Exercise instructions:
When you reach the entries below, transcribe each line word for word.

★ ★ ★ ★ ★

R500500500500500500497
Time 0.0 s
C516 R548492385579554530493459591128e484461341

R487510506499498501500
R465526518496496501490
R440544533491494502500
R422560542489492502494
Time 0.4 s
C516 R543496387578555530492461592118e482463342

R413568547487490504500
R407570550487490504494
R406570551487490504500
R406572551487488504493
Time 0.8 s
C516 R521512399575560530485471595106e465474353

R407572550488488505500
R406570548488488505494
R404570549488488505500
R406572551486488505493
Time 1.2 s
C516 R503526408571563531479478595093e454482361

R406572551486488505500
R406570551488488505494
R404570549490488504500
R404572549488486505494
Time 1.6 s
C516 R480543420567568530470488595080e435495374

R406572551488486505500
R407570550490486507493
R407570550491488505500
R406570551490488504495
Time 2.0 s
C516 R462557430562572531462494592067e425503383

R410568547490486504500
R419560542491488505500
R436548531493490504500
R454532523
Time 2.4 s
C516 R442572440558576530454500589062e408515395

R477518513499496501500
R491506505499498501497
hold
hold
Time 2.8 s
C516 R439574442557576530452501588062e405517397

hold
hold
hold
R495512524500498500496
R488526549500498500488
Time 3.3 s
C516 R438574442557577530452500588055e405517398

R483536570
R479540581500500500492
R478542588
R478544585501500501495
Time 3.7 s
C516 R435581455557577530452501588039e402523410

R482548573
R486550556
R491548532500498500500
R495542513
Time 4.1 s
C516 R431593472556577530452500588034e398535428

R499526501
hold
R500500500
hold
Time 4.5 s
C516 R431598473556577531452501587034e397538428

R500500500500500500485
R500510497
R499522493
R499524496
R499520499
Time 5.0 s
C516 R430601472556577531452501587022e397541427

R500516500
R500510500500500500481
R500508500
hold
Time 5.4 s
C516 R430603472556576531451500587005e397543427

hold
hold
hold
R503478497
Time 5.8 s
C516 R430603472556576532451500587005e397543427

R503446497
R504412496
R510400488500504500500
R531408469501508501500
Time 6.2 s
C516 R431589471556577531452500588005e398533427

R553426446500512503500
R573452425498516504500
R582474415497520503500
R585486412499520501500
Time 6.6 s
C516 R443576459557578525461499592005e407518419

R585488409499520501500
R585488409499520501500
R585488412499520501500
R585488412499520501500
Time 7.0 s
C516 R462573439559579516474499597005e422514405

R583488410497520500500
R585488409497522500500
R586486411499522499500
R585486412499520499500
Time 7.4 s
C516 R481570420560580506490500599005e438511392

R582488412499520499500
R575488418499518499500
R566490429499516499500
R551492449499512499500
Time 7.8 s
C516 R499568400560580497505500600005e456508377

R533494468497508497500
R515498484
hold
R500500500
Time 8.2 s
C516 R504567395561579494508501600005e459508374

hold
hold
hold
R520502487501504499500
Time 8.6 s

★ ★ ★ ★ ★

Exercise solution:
R500500500500500500497
Time 0.0 s
C516 R548492385579554530493459591128e484461341

R487510506499498501500
R465526518496496501490
R440544533491494502500
R422560542489492502494
Time 0.4 s
C516 R543496387578555530492461592118e482463342

R413568547487490504500
R407570550487490504494
R406570551487490504500
R406572551487488504493
Time 0.8 s
C516 R521512399575560530485471595106e465474353

R407572550488488505500
R406570548488488505494
R404570549488488505500
R406572551486488505493
Time 1.2 s
C516 R503526408571563531479478595093e454482361

R406572551486488505500
R406570551488488505494
R404570549490488504500
R404572549488486505494
Time 1.6 s
C516 R480543420567568530470488595080e435495374

R406572551488486505500
R407570550490486507493
R407570550491488505500
R406570551490488504495
Time 2.0 s
C516 R462557430562572531462494592067e425503383

R410568547490486504500
R419560542491488505500
R436548531493490504500
R454532523
Time 2.4 s
C516 R442572440558576530454500589062e408515395

R477518513499496501500
R491506505499498501497
hold
hold
Time 2.8 s
C516 R439574442557576530452501588062e405517397

hold
hold
hold
R495512524500498500496
R488526549500498500488
Time 3.3 s
C516 R438574442557577530452500588055e405517398

R483536570
R479540581500500500492
R478542588
R478544585501500501495
Time 3.7 s
C516 R435581455557577530452501588039e402523410

R482548573
R486550556
R491548532500498500500
R495542513
Time 4.1 s
C516 R431593472556577530452500588034e398535428

R499526501
hold
R500500500
hold
Time 4.5 s
C516 R431598473556577531452501587034e397538428

R500500500500500500485
R500510497
R499522493
R499524496
R499520499
Time 5.0 s
C516 R430601472556577531452501587022e397541427

R500516500
R500510500500500500481
R500508500
hold
Time 5.4 s
C516 R430603472556576531451500587005e397543427

hold
hold
hold
R503478497
Time 5.8 s
C516 R430603472556576532451500587005e397543427

R503446497
R504412496
R510400488500504500500
R531408469501508501500
Time 6.2 s
C516 R431589471556577531452500588005e398533427

R553426446500512503500
R573452425498516504500
R582474415497520503500
R585486412499520501500
Time 6.6 s
C516 R443576459557578525461499592005e407518419

R585488409499520501500
R585488409499520501500
R585488412499520501500
R585488412499520501500
Time 7.0 s
C516 R462573439559579516474499597005e422514405

R583488410497520500500
R585488409497522500500
R586486411499522499500
R585486412499520499500
Time 7.4 s
C516 R481570420560580506490500599005e438511392

R582488412499520499500
R575488418499518499500
R566490429499516499500
R551492449499512499500
Time 7.8 s
C516 R499568400560580497505500600005e456508377

R533494468497508497500
R515498484
hold
R500500500
Time 8.2 s
C516 R504567395561579494508501600005e459508374

hold
hold
hold
R520502487501504499500
Time 8.6 s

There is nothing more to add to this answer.